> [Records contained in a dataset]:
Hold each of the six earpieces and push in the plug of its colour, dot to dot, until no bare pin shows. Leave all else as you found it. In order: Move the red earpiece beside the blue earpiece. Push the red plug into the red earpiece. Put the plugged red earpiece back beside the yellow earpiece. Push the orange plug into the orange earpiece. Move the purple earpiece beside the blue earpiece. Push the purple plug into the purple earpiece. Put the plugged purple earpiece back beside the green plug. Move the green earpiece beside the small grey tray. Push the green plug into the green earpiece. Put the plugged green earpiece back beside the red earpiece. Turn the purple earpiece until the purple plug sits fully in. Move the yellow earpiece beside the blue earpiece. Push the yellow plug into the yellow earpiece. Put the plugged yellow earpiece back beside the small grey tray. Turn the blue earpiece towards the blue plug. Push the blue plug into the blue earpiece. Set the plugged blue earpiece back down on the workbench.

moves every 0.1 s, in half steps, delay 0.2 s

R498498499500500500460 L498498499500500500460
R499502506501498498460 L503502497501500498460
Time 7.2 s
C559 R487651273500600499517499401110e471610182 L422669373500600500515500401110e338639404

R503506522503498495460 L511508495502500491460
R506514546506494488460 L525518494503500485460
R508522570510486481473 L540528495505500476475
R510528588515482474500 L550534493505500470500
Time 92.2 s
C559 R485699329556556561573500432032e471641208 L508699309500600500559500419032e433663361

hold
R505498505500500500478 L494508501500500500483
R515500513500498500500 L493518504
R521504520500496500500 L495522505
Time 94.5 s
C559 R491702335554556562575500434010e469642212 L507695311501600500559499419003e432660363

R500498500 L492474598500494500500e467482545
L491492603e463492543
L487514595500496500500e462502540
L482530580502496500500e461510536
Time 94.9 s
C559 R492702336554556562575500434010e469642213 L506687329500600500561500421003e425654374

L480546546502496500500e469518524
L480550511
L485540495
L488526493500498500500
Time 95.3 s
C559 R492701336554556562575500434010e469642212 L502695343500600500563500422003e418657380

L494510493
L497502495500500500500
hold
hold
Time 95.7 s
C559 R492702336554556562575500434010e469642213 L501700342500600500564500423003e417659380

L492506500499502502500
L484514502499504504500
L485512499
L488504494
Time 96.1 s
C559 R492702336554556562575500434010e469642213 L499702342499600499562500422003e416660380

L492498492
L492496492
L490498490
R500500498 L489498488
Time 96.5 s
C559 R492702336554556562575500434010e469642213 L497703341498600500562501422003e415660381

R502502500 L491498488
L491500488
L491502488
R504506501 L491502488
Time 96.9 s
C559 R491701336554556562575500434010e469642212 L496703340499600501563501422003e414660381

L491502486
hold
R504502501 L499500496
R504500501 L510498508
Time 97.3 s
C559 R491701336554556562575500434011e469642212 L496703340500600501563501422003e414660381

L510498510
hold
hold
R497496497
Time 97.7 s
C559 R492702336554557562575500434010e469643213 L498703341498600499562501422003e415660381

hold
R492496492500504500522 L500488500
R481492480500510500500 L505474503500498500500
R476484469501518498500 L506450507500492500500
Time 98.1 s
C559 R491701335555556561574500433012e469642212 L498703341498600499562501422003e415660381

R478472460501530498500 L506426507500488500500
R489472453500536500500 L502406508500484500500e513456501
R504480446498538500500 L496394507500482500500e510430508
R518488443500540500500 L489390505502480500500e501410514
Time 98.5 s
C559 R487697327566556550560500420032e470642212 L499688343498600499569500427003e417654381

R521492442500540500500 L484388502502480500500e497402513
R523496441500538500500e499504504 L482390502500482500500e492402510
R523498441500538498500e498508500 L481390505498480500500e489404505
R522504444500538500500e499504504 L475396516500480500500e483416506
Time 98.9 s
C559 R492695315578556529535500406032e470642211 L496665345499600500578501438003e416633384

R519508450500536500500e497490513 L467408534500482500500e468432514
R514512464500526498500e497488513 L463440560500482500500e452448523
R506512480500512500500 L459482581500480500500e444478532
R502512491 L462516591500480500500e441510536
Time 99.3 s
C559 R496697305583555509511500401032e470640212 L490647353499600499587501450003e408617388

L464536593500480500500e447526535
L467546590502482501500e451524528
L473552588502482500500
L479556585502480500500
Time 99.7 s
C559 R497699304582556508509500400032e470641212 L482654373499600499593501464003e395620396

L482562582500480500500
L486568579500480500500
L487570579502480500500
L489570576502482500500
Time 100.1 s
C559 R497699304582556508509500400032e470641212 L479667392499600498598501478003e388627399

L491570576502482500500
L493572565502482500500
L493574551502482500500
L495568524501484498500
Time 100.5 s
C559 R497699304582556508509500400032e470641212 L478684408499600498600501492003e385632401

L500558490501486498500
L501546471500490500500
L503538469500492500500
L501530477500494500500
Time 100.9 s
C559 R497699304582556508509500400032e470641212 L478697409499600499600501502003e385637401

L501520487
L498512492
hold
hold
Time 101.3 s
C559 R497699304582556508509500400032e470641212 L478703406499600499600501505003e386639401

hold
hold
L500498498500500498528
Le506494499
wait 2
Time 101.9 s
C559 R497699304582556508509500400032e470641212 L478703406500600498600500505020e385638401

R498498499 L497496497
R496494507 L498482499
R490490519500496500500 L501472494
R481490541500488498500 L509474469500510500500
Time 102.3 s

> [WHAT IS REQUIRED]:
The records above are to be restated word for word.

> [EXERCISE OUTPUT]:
Hold each of the six earpieces and push in the plug of its colour, dot to dot, until no bare pin shows. Leave all else as you found it. In order: Move the red earpiece beside the blue earpiece. Push the red plug into the red earpiece. Put the plugged red earpiece back beside the yellow earpiece. Push the orange plug into the orange earpiece. Move the purple earpiece beside the blue earpiece. Push the purple plug into the purple earpiece. Put the plugged purple earpiece back beside the green plug. Move the green earpiece beside the small grey tray. Push the green plug into the green earpiece. Put the plugged green earpiece back beside the red earpiece. Turn the purple earpiece until the purple plug sits fully in. Move the yellow earpiece beside the blue earpiece. Push the yellow plug into the yellow earpiece. Put the plugged yellow earpiece back beside the small grey tray. Turn the blue earpiece towards the blue plug. Push the blue plug into the blue earpiece. Set the plugged blue earpiece back down on the workbench.

moves every 0.1 s, in half steps, delay 0.2 s

R498498499500500500460 L498498499500500500460
R499502506501498498460 L503502497501500498460
Time 7.2 s
C559 R487651273500600499517499401110e471610182 L422669373500600500515500401110e338639404

R503506522503498495460 L511508495502500491460
R506514546506494488460 L525518494503500485460
R508522570510486481473 L540528495505500476475
R510528588515482474500 L550534493505500470500
Time 92.2 s
C559 R485699329556556561573500432032e471641208 L508699309500600500559500419032e433663361

hold
R505498505500500500478 L494508501500500500483
R515500513500498500500 L493518504
R521504520500496500500 L495522505
Time 94.5 s
C559 R491702335554556562575500434010e469642212 L507695311501600500559499419003e432660363

R500498500 L492474598500494500500e467482545
L491492603e463492543
L487514595500496500500e462502540
L482530580502496500500e461510536
Time 94.9 s
C559 R492702336554556562575500434010e469642213 L506687329500600500561500421003e425654374

L480546546502496500500e469518524
L480550511
L485540495
L488526493500498500500
Time 95.3 s
C559 R492701336554556562575500434010e469642212 L502695343500600500563500422003e418657380

L494510493
L497502495500500500500
hold
hold
Time 95.7 s
C559 R492702336554556562575500434010e469642213 L501700342500600500564500423003e417659380

L492506500499502502500
L484514502499504504500
L485512499
L488504494
Time 96.1 s
C559 R492702336554556562575500434010e469642213 L499702342499600499562500422003e416660380

L492498492
L492496492
L490498490
R500500498 L489498488
Time 96.5 s
C559 R492702336554556562575500434010e469642213 L497703341498600500562501422003e415660381

R502502500 L491498488
L491500488
L491502488
R504506501 L491502488
Time 96.9 s
C559 R491701336554556562575500434010e469642212 L496703340499600501563501422003e414660381

L491502486
hold
R504502501 L499500496
R504500501 L510498508
Time 97.3 s
C559 R491701336554556562575500434011e469642212 L496703340500600501563501422003e414660381

L510498510
hold
hold
R497496497
Time 97.7 s
C559 R492702336554557562575500434010e469643213 L498703341498600499562501422003e415660381

hold
R492496492500504500522 L500488500
R481492480500510500500 L505474503500498500500
R476484469501518498500 L506450507500492500500
Time 98.1 s
C559 R491701335555556561574500433012e469642212 L498703341498600499562501422003e415660381

R478472460501530498500 L506426507500488500500
R489472453500536500500 L502406508500484500500e513456501
R504480446498538500500 L496394507500482500500e510430508
R518488443500540500500 L489390505502480500500e501410514
Time 98.5 s
C559 R487697327566556550560500420032e470642212 L499688343498600499569500427003e417654381

R521492442500540500500 L484388502502480500500e497402513
R523496441500538500500e499504504 L482390502500482500500e492402510
R523498441500538498500e498508500 L481390505498480500500e489404505
R522504444500538500500e499504504 L475396516500480500500e483416506
Time 98.9 s
C559 R492695315578556529535500406032e470642211 L496665345499600500578501438003e416633384

R519508450500536500500e497490513 L467408534500482500500e468432514
R514512464500526498500e497488513 L463440560500482500500e452448523
R506512480500512500500 L459482581500480500500e444478532
R502512491 L462516591500480500500e441510536
Time 99.3 s
C559 R496697305583555509511500401032e470640212 L490647353499600499587501450003e408617388

L464536593500480500500e447526535
L467546590502482501500e451524528
L473552588502482500500
L479556585502480500500
Time 99.7 s
C559 R497699304582556508509500400032e470641212 L482654373499600499593501464003e395620396

L482562582500480500500
L486568579500480500500
L487570579502480500500
L489570576502482500500
Time 100.1 s
C559 R497699304582556508509500400032e470641212 L479667392499600498598501478003e388627399

L491570576502482500500
L493572565502482500500
L493574551502482500500
L495568524501484498500
Time 100.5 s
C559 R497699304582556508509500400032e470641212 L478684408499600498600501492003e385632401

L500558490501486498500
L501546471500490500500
L503538469500492500500
L501530477500494500500
Time 100.9 s
C559 R497699304582556508509500400032e470641212 L478697409499600499600501502003e385637401

L501520487
L498512492
hold
hold
Time 101.3 s
C559 R497699304582556508509500400032e470641212 L478703406499600499600501505003e386639401

hold
hold
L500498498500500498528
Le506494499
wait 2
Time 101.9 s
C559 R497699304582556508509500400032e470641212 L478703406500600498600500505020e385638401

R498498499 L497496497
R496494507 L498482499
R490490519500496500500 L501472494
R481490541500488498500 L509474469500510500500
Time 102.3 s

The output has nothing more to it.